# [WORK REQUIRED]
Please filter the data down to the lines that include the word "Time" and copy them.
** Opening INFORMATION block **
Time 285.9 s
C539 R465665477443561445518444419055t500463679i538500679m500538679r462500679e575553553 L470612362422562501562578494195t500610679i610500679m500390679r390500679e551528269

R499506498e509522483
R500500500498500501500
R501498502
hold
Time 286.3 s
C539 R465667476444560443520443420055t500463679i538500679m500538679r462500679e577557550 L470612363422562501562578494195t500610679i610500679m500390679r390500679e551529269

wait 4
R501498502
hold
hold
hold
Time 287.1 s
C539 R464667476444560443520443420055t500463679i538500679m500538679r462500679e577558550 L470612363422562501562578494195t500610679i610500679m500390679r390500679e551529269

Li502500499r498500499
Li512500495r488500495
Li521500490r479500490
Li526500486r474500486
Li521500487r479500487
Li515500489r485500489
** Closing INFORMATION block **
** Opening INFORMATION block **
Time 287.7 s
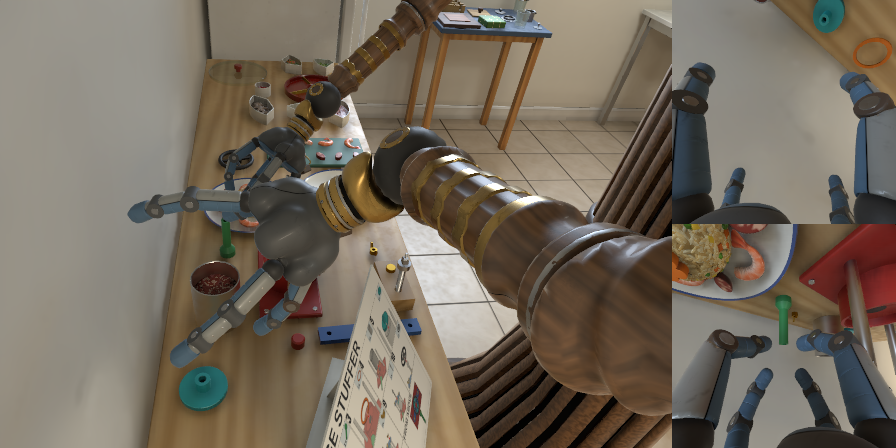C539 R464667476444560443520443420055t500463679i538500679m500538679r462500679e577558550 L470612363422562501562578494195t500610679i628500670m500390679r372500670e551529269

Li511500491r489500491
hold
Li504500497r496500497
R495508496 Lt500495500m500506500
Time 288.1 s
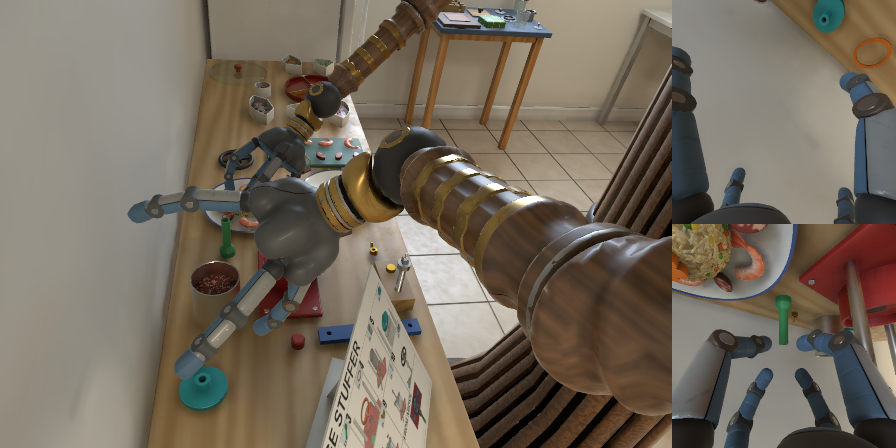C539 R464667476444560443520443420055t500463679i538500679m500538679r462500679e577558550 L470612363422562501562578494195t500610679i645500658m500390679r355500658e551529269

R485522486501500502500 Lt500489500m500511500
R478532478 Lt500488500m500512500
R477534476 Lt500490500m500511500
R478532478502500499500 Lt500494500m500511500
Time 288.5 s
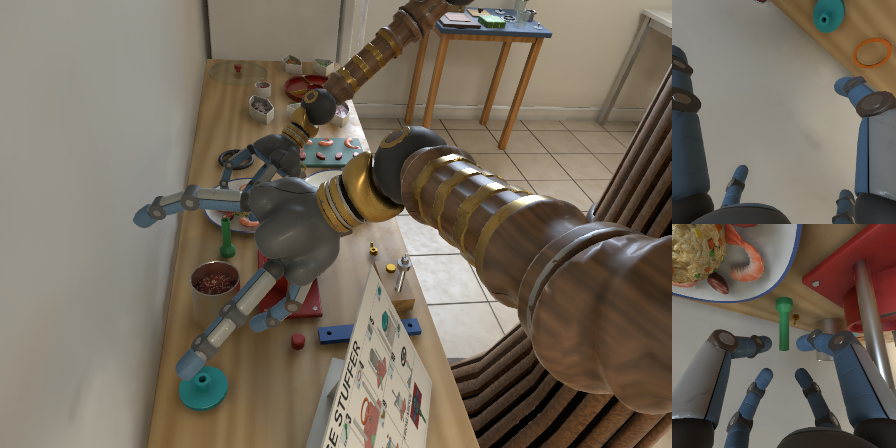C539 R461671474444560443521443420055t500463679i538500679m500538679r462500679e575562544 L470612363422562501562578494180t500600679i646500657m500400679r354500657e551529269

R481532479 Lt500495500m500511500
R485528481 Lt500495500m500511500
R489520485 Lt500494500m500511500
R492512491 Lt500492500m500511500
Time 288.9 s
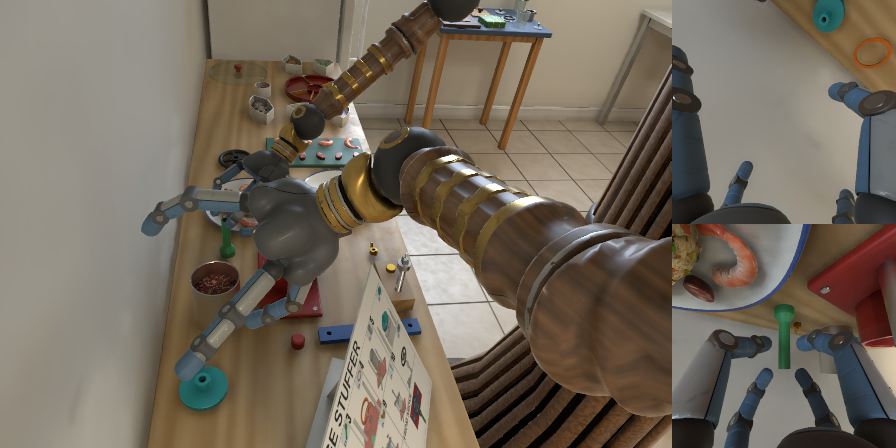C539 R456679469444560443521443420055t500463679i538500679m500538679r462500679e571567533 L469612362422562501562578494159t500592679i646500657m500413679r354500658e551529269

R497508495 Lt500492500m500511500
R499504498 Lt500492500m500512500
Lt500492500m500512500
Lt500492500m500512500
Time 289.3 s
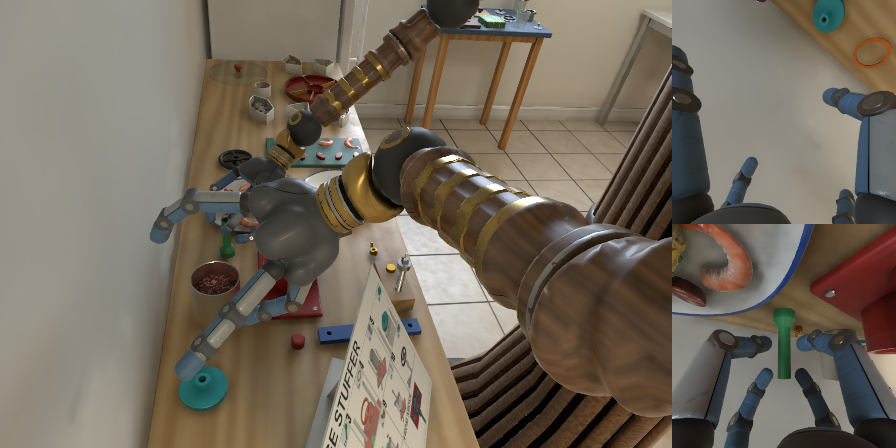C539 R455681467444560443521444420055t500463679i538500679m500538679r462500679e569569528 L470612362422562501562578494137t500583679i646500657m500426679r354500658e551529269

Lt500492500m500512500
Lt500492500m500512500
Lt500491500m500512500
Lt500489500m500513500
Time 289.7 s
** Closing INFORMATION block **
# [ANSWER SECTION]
Time 285.9 s
Time 286.3 s
Time 287.1 s
Time 287.7 s
Time 288.1 s
Time 288.5 s
Time 288.9 s
Time 289.3 s
Time 289.7 s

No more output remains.